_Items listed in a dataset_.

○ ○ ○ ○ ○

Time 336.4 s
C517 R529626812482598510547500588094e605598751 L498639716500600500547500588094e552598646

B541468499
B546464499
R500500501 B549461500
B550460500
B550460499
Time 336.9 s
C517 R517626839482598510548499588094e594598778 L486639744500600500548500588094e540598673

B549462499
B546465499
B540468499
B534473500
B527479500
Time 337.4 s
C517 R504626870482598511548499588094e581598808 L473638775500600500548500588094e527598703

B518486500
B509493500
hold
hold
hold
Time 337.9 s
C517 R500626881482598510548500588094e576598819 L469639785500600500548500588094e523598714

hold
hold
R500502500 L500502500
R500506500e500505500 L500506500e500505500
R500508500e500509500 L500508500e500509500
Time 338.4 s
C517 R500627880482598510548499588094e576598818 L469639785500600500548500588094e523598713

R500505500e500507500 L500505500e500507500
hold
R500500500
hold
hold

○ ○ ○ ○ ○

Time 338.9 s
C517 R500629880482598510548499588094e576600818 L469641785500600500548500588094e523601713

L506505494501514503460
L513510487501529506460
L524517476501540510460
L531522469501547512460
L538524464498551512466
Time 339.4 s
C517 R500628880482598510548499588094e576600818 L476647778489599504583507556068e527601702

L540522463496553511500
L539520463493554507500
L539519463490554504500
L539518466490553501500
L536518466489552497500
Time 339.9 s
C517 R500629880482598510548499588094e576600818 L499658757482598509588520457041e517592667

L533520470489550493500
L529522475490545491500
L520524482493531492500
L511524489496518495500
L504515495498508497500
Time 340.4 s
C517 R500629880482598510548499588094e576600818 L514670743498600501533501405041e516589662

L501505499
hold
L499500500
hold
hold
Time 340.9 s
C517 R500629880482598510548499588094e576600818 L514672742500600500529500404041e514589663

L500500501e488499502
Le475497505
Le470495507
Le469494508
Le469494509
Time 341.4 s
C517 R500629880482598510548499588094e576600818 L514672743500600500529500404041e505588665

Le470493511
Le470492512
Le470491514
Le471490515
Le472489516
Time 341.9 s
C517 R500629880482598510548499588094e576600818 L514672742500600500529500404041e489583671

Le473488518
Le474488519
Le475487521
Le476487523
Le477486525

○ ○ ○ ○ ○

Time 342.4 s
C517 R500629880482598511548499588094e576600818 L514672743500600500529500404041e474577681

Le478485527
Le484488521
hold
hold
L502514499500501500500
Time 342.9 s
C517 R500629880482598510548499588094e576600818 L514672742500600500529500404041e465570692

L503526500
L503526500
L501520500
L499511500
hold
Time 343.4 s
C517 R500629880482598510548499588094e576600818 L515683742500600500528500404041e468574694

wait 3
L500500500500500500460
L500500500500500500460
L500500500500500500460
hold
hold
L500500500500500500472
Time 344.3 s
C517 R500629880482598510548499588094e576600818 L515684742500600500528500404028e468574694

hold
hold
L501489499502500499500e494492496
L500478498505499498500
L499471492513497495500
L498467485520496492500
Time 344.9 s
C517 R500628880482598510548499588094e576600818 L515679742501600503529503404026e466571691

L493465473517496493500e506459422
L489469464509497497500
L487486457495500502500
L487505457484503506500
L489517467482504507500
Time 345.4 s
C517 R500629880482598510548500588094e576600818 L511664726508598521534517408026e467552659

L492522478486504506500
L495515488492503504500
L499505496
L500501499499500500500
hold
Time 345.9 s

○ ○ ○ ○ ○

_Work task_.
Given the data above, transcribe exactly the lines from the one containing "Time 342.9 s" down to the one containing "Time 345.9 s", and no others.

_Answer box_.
Time 342.9 s
C517 R500629880482598510548499588094e576600818 L514672742500600500529500404041e465570692

L503526500
L503526500
L501520500
L499511500
hold
Time 343.4 s
C517 R500629880482598510548499588094e576600818 L515683742500600500528500404041e468574694

wait 3
L500500500500500500460
L500500500500500500460
L500500500500500500460
hold
hold
L500500500500500500472
Time 344.3 s
C517 R500629880482598510548499588094e576600818 L515684742500600500528500404028e468574694

hold
hold
L501489499502500499500e494492496
L500478498505499498500
L499471492513497495500
L498467485520496492500
Time 344.9 s
C517 R500628880482598510548499588094e576600818 L515679742501600503529503404026e466571691

L493465473517496493500e506459422
L489469464509497497500
L487486457495500502500
L487505457484503506500
L489517467482504507500
Time 345.4 s
C517 R500629880482598510548500588094e576600818 L511664726508598521534517408026e467552659

L492522478486504506500
L495515488492503504500
L499505496
L500501499499500500500
hold
Time 345.9 s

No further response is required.